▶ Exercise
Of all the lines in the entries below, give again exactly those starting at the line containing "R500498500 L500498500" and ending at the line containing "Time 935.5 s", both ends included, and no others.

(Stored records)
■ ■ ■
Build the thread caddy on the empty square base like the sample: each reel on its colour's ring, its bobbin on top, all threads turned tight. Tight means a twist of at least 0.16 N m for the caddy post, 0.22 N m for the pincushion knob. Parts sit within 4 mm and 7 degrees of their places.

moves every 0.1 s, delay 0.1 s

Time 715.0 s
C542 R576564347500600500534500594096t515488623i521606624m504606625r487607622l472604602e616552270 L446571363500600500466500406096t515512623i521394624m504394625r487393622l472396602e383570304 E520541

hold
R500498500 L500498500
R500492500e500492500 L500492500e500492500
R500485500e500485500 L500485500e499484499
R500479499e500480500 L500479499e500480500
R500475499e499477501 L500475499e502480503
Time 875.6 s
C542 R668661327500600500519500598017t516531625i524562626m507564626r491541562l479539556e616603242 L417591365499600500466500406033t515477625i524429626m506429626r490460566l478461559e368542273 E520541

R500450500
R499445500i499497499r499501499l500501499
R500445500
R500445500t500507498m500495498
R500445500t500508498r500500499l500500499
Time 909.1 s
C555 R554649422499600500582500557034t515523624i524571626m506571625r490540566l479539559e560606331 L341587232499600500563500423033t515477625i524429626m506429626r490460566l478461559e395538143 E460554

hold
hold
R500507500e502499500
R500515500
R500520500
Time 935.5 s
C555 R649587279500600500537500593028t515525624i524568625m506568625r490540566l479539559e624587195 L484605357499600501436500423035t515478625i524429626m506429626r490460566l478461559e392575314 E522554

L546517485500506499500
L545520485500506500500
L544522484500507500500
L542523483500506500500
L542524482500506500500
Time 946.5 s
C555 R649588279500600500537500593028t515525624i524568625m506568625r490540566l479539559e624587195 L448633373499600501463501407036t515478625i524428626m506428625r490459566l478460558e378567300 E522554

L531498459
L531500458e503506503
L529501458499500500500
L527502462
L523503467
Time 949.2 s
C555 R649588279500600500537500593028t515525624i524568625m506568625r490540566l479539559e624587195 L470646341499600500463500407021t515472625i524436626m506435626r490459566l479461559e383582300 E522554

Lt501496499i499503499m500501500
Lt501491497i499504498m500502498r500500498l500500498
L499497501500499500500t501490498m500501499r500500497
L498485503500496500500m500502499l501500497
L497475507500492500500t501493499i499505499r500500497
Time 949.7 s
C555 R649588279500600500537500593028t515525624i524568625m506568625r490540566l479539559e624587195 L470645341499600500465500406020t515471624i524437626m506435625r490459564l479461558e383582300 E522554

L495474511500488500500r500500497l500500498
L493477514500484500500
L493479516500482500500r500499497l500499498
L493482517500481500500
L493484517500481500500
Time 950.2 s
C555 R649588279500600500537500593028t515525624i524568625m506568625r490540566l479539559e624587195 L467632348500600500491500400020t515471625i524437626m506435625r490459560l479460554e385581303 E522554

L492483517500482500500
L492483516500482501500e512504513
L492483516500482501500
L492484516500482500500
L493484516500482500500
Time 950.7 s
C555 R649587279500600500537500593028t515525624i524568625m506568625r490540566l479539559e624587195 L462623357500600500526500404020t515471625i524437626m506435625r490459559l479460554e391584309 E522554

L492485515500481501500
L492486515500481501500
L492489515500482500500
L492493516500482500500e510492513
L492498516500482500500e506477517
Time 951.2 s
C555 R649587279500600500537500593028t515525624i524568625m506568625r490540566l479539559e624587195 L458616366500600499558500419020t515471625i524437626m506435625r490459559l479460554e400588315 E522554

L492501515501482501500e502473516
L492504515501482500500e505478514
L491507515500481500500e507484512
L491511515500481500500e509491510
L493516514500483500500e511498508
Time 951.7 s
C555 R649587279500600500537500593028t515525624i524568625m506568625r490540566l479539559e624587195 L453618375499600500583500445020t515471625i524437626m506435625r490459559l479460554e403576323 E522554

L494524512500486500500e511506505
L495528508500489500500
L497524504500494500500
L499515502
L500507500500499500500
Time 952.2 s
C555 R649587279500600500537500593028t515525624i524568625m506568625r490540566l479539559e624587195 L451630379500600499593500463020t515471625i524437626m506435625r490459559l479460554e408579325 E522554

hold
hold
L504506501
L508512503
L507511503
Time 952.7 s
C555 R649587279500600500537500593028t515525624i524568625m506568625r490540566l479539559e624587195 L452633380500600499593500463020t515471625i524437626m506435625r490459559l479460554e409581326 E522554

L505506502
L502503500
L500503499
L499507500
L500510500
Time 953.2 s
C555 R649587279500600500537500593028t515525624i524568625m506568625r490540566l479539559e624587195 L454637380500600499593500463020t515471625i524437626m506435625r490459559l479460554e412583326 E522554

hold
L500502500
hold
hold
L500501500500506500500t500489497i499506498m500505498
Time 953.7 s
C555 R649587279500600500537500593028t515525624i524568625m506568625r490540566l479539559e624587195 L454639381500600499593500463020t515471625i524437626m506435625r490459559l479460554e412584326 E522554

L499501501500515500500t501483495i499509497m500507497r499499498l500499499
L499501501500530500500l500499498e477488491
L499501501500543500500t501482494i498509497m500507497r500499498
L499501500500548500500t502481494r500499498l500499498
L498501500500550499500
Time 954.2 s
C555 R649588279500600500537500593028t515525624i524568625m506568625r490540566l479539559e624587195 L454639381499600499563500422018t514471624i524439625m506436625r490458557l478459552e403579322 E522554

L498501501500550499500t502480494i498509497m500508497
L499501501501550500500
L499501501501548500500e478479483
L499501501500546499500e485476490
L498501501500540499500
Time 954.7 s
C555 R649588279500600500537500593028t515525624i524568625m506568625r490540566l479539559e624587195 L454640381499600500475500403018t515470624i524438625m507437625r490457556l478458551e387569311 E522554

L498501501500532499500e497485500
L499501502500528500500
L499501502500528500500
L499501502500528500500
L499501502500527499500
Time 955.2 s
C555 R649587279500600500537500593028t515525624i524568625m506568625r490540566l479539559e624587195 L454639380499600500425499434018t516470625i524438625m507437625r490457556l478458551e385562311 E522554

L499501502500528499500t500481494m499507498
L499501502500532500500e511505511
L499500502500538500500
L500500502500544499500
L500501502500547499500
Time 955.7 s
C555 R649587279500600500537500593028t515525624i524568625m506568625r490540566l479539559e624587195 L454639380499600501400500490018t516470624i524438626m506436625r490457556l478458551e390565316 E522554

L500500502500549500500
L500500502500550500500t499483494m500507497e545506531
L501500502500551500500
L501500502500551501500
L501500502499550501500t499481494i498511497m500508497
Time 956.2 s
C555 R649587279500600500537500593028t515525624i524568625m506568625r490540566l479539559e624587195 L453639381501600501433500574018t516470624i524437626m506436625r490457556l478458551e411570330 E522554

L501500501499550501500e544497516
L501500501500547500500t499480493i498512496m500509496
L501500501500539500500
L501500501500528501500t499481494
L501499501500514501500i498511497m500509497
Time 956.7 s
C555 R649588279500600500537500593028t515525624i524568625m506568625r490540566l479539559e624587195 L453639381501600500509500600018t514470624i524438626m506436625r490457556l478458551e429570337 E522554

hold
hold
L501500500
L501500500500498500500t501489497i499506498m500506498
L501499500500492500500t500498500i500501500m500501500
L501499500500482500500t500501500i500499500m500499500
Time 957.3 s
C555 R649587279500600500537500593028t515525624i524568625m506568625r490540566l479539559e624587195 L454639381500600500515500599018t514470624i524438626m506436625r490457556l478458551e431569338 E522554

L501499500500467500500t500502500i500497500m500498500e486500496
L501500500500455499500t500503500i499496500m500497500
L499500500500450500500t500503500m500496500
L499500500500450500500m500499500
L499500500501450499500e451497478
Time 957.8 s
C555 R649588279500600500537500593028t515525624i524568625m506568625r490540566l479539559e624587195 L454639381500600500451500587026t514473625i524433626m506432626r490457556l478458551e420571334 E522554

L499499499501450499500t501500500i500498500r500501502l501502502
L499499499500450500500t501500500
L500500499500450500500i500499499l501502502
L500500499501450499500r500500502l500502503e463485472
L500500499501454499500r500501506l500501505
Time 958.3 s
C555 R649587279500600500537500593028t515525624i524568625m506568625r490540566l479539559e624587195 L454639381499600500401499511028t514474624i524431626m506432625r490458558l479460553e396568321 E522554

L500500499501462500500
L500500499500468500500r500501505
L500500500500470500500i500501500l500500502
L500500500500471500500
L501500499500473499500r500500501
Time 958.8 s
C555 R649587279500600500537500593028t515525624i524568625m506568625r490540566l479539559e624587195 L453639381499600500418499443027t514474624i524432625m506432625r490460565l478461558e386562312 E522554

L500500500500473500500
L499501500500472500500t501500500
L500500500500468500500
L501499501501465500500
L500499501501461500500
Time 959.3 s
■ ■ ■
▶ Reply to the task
R500498500 L500498500
R500492500e500492500 L500492500e500492500
R500485500e500485500 L500485500e499484499
R500479499e500480500 L500479499e500480500
R500475499e499477501 L500475499e502480503
Time 875.6 s
C542 R668661327500600500519500598017t516531625i524562626m507564626r491541562l479539556e616603242 L417591365499600500466500406033t515477625i524429626m506429626r490460566l478461559e368542273 E520541

R500450500
R499445500i499497499r499501499l500501499
R500445500
R500445500t500507498m500495498
R500445500t500508498r500500499l500500499
Time 909.1 s
C555 R554649422499600500582500557034t515523624i524571626m506571625r490540566l479539559e560606331 L341587232499600500563500423033t515477625i524429626m506429626r490460566l478461559e395538143 E460554

hold
hold
R500507500e502499500
R500515500
R500520500
Time 935.5 s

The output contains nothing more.